If you submit comments, please share them we us at info@estesparkedc.com. Below are comments Estes Park EDC submitted prior to the October 30 public hearing being cancelled. We are solely concerned with the impact of these rules on Colorado in-state sales tax collection. We are learning more each week. We are learning more each week. We will revise and update these comments to ensure they are accurate and clear, so your input is important to us.
Comments to Colo. Dep’t of Revenue
The Estes Park Economic Development Corporation (Estes Park EDC) hears from our local businesses on a variety of the challenges they face. In the past couple of weeks, the proposed Sales Tax Regulation Changes have emerged as a substantial threat to numerous small businesses in Estes Park. Quite simply, it is unmanageable for a small business to collect sales taxes for every local jurisdiction in Colorado.
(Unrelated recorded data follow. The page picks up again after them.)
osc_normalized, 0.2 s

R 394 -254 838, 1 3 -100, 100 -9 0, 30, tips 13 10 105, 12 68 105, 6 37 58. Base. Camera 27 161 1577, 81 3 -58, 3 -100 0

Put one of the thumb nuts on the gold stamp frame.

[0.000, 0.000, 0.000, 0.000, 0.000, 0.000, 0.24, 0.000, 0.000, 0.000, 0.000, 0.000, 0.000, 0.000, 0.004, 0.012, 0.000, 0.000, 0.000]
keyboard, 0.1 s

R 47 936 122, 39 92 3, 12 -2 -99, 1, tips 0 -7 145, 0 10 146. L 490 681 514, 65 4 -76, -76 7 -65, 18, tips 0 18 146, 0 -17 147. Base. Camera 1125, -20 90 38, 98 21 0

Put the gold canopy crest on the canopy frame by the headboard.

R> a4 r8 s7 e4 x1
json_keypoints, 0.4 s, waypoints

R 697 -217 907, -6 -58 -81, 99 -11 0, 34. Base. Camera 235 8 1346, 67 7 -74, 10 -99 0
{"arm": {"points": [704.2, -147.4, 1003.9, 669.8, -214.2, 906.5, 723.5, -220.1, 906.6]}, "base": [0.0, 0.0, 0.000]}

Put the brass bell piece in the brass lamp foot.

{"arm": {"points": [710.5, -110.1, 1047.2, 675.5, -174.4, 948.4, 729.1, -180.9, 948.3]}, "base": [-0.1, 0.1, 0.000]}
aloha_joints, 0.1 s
The GAO estimated that “state and local governments could gain from about $8 billion to about $13 billion in 2017 if states were given authority to require sales tax collection from all remote sellers. This is about 2 to 4 percent of total 2016 state and local government general sales and gross receipts tax revenues.” The same GAO study estimated that overall business compliance costs for remote sales tax collections would range from 13.0 to 16.4 percent of total revenue collected. See GAO, “Report to Congressional Requesters: Sales Taxes, States Could Gain Revenue from Expanded Authority, but Businesses Are Likely to Experience Compliance Costs,” at highlights cover page (GAO–18–114, Nov. 2017) (https://www.gao.gov/assets/690/689187.pdf). The percentage costs imposed on small businesses would be higher.
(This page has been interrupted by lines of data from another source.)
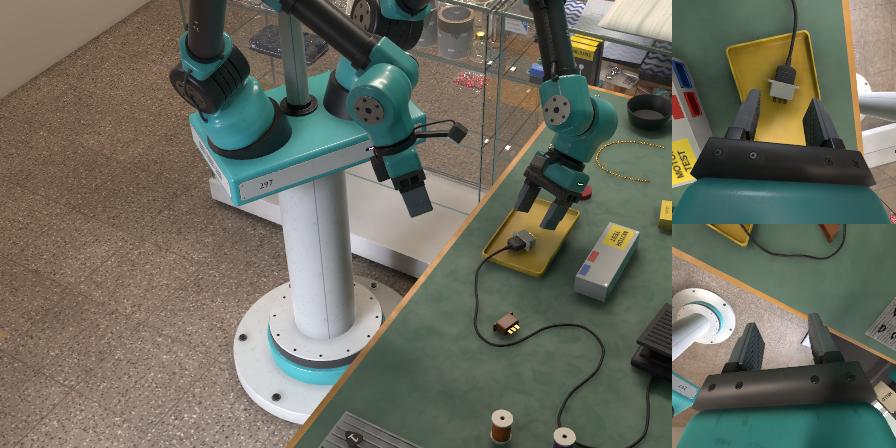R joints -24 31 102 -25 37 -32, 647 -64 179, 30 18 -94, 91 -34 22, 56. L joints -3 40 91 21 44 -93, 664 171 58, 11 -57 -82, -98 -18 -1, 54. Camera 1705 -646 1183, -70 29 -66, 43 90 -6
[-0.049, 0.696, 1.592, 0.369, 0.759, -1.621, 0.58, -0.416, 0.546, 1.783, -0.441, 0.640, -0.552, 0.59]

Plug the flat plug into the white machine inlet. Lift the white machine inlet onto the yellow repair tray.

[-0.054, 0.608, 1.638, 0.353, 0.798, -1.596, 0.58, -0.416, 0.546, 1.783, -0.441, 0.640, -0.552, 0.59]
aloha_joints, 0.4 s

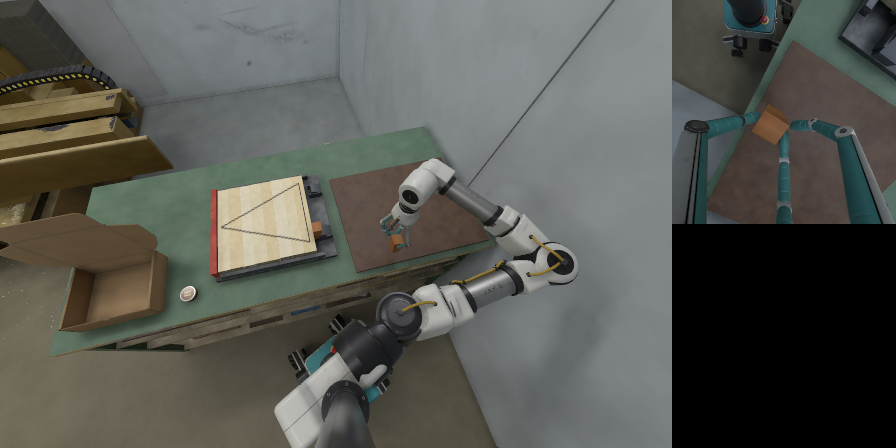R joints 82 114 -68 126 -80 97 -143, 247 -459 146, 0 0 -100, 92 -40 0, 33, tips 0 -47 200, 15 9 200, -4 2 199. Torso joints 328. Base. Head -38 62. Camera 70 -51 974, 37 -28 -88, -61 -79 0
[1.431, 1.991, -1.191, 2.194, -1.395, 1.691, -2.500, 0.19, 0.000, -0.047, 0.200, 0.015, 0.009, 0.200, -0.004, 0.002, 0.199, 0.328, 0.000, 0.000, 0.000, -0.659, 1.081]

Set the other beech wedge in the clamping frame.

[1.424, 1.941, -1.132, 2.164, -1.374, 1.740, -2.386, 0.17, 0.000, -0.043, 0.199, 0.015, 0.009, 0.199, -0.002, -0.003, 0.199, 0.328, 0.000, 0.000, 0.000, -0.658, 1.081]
In Colorado there are 72 cities or towns who, as home rule municipalities, collect their own sales tax. Each one of these municipalities has separate rules regarding sales tax licensing and remittance requirements. The proposed regulations in no way address collection of sales taxes by these jurisdictions, meaning that the proposed rules do not reduce the burden on Colorado small businesses. Based upon the existing information booklet, licensing fees alone for a Colorado business selling into these local jurisdictions would exceed $1,200 per year.
For jurisdictional reasons, in compliance with Wayfair decision, the regulations provide that out of state businesses are only required to collect and remit Colorado local sales taxes if: “in the previous calendar year or the current calendar year: (A) the retailer’s gross revenue from the sale of tangible personal property or services delivered into Colorado exceeds one hundred thousand dollars; or (B) the retailer sold tangible personal property or services for delivery into Colorado in two hundred or more separate transactions.”
The current proposed regulations do not create a level playing field between in-state and out-of-state businesses. There is no similar limit that pertains to local Colorado retailers that rely primarily on their in-store sales, tied to a specific physical location. Since the burden of complying with 75 Colorado-based jurisdictions is substantial, this is an inequitable burden on Colorado small businesses, and favors out-of-state businesses. If a similar threshold were adopted for Colorado businesses, it is likely that many small retailers in Estes Park would be exempt from collection for being under the $100,000 threshold. Please consider that a much higher threshold would be reasonable for all small businesses. See GAO Report, pages 25-26.
Although the Wayfair decision apparently approves it, the 200 transactions threshold available to out-of-state retailers would still be onerous both for out-of-state and for Colorado retailers, such as those in Estes Park, whose transactions are frequently less than $100 or even $50. It would not be a sufficient exemption for small businesses.
Without the ability to comply on their own, small businesses will be forced to use online platforms such as Amazon to sell their products online, sending substantial additional revenue out of state and imposing higher direct costs on Colorado small businesses.
In short, the Department of Revenue is imposing a substantial regulatory burden that will shut small Colorado retailers out of the online sales business—or force them to incur the cost of using out-of-state national sales platforms to make Colorado sales. The time for compliance is also very short.
I understand the desire to legally increase sales tax revenue. Nonetheless, as the National Taxpayers Union has commented to Congress, “billions of dollars in interstate commerce and millions of small business people face the threat of back-tax bills, complicated collection obligations, and nationwide tax and audit responsibilities simply for having the temerity to use the internet to reach buyers.”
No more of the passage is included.